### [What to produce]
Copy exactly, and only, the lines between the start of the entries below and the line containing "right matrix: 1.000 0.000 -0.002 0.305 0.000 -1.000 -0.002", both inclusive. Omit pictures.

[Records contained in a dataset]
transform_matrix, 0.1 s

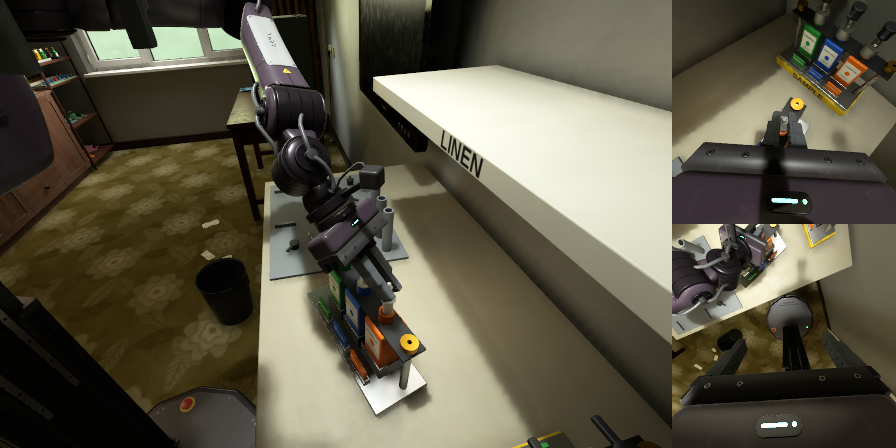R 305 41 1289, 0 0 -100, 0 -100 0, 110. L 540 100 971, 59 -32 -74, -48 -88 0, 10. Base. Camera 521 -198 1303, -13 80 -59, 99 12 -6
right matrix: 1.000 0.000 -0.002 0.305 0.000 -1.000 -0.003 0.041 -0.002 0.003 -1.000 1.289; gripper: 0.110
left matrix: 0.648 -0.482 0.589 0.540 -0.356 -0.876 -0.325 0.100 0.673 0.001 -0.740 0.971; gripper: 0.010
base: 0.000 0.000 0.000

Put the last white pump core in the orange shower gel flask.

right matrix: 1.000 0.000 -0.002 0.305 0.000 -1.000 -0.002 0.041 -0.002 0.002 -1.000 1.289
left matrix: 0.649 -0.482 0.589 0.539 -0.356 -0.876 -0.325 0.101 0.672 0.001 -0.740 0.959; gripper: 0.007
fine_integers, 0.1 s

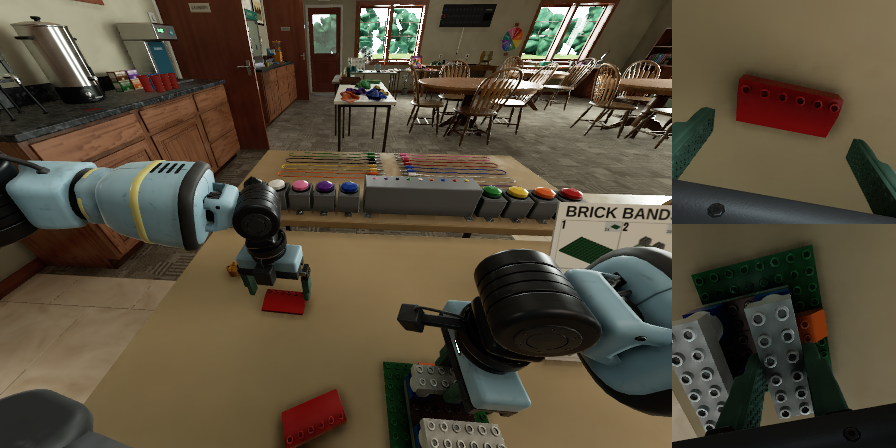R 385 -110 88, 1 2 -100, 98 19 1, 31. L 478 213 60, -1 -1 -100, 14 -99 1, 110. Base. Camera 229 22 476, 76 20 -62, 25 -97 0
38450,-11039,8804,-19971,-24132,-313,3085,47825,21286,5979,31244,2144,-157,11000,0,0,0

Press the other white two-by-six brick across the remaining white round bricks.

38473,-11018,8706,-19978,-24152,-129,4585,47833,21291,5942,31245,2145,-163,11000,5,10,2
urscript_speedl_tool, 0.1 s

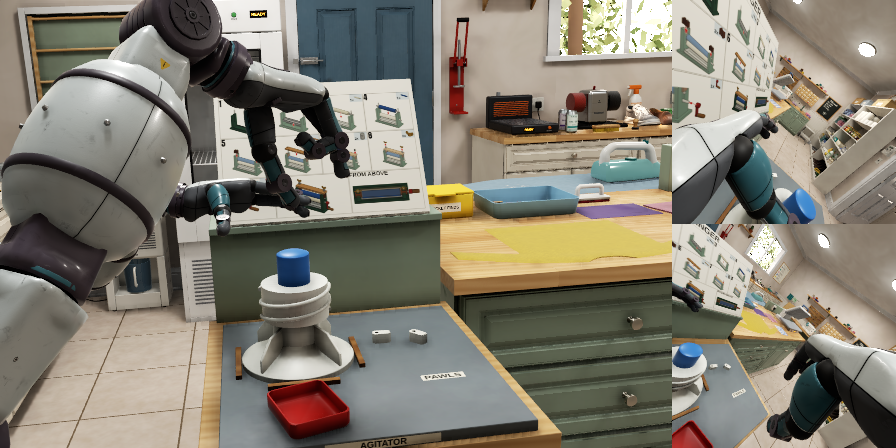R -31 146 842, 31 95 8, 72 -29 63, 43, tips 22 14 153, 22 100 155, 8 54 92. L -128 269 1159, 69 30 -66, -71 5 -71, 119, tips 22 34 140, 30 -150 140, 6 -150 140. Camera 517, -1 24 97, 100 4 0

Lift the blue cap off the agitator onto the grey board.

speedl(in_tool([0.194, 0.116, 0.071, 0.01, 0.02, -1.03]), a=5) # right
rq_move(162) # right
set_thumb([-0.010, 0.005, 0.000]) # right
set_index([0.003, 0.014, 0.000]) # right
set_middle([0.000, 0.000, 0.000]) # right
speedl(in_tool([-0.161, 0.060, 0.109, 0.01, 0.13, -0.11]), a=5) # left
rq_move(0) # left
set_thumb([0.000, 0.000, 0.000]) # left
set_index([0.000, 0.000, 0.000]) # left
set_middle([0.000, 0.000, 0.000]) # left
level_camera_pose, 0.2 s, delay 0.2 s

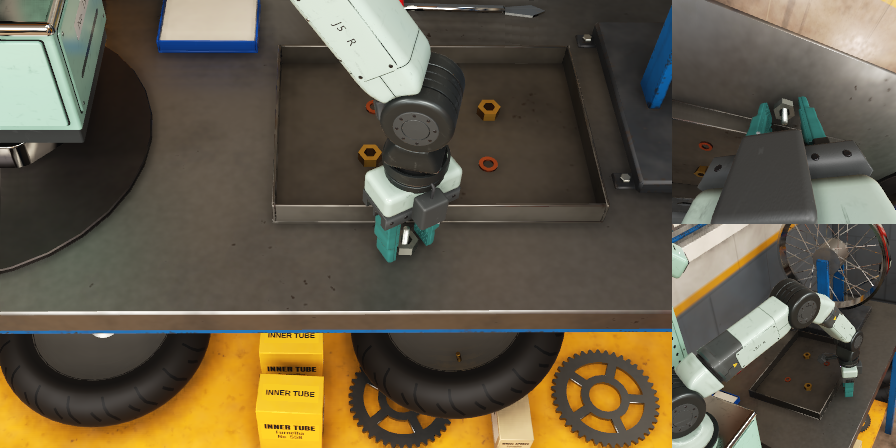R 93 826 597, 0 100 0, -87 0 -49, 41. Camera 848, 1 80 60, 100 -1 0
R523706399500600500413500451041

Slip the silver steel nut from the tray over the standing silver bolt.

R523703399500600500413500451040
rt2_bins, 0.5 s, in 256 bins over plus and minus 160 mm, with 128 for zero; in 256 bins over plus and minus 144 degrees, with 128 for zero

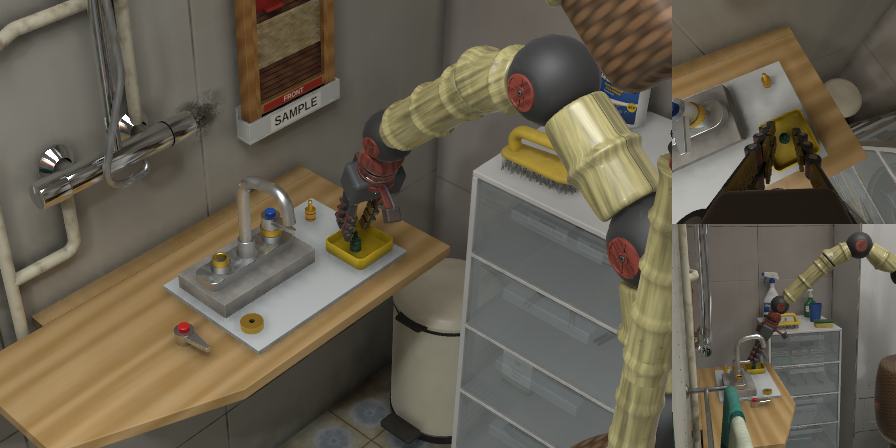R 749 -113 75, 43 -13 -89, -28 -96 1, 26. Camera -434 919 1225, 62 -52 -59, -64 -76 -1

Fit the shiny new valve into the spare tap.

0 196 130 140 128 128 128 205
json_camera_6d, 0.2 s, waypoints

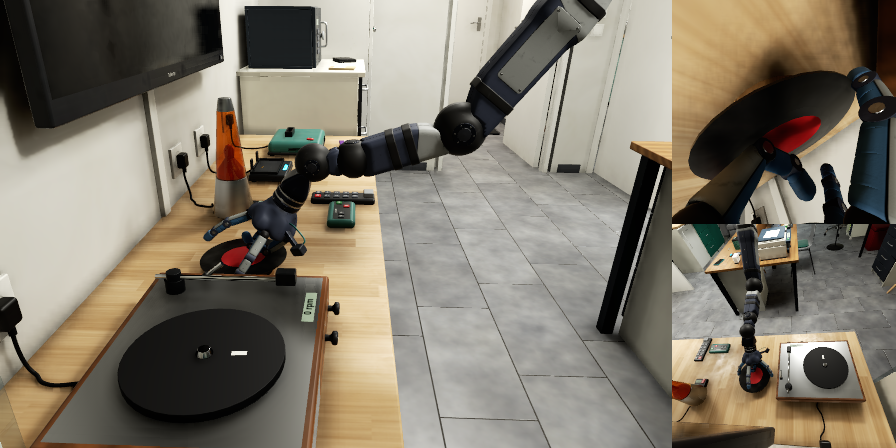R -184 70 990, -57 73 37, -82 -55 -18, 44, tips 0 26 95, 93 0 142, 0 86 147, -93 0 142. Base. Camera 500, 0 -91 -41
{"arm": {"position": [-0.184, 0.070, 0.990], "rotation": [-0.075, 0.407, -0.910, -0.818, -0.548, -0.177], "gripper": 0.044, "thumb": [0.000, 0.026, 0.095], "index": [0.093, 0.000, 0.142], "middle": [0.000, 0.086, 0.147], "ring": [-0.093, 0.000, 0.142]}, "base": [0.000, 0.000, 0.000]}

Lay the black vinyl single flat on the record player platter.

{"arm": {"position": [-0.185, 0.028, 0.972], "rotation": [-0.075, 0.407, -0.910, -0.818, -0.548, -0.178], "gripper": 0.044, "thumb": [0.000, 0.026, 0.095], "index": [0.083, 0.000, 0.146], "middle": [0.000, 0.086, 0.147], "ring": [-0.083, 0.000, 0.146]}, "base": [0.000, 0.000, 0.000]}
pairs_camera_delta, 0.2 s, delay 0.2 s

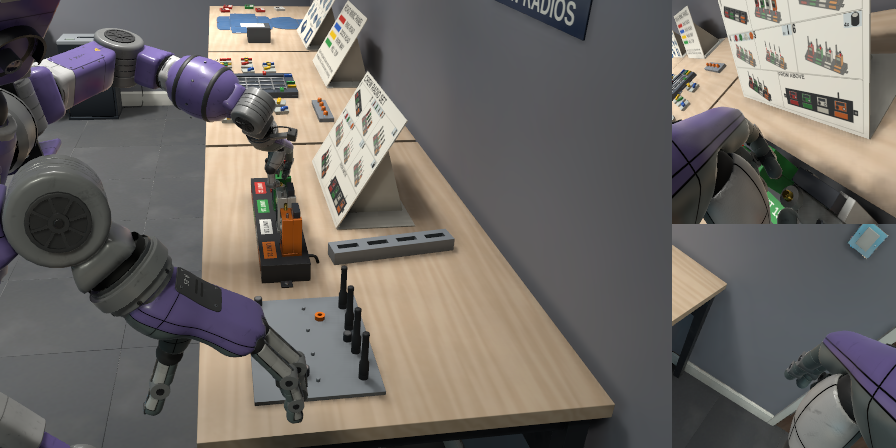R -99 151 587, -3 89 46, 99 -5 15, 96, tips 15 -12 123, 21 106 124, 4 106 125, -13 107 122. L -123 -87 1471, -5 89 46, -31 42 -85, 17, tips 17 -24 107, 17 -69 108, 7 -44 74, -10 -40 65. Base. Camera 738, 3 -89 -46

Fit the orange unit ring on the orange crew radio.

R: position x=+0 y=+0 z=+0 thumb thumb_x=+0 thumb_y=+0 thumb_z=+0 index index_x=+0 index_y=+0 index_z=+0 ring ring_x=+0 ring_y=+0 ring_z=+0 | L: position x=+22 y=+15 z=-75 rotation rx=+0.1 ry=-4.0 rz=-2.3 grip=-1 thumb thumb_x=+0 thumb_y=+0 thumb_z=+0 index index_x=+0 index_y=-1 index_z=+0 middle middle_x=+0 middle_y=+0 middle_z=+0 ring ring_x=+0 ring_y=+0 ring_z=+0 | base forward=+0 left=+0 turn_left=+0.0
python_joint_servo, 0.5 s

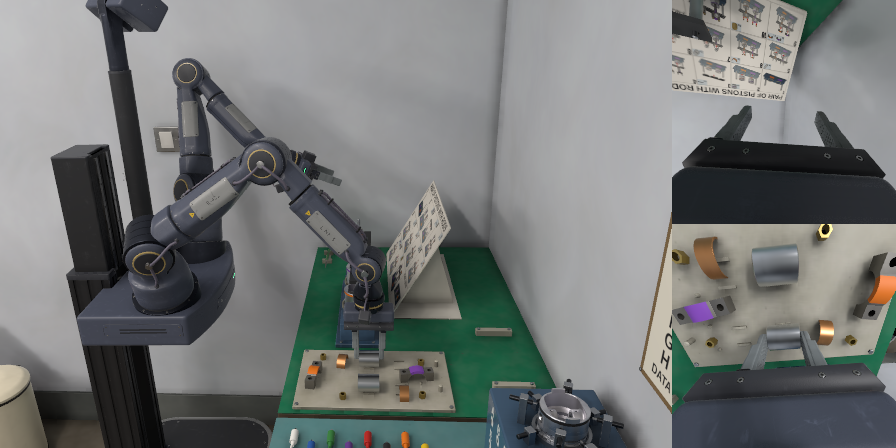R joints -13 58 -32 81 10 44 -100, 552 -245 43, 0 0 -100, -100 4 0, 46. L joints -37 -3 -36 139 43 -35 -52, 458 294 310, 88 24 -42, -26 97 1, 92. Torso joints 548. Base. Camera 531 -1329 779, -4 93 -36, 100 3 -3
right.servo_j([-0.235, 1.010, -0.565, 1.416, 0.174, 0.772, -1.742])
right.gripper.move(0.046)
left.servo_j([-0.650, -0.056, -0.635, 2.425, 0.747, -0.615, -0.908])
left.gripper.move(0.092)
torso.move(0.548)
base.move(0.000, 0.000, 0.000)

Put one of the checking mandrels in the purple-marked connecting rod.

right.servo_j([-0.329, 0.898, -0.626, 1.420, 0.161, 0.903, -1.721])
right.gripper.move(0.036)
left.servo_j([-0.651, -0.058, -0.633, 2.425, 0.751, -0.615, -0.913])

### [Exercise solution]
transform_matrix, 0.1 s

R 305 41 1289, 0 0 -100, 0 -100 0, 110. L 540 100 971, 59 -32 -74, -48 -88 0, 10. Base. Camera 521 -198 1303, -13 80 -59, 99 12 -6
right matrix: 1.000 0.000 -0.002 0.305 0.000 -1.000 -0.003 0.041 -0.002 0.003 -1.000 1.289; gripper: 0.110
left matrix: 0.648 -0.482 0.589 0.540 -0.356 -0.876 -0.325 0.100 0.673 0.001 -0.740 0.971; gripper: 0.010
base: 0.000 0.000 0.000

Put the last white pump core in the orange shower gel flask.

right matrix: 1.000 0.000 -0.002 0.305 0.000 -1.000 -0.002 0.041 -0.002 0.002 -1.000 1.289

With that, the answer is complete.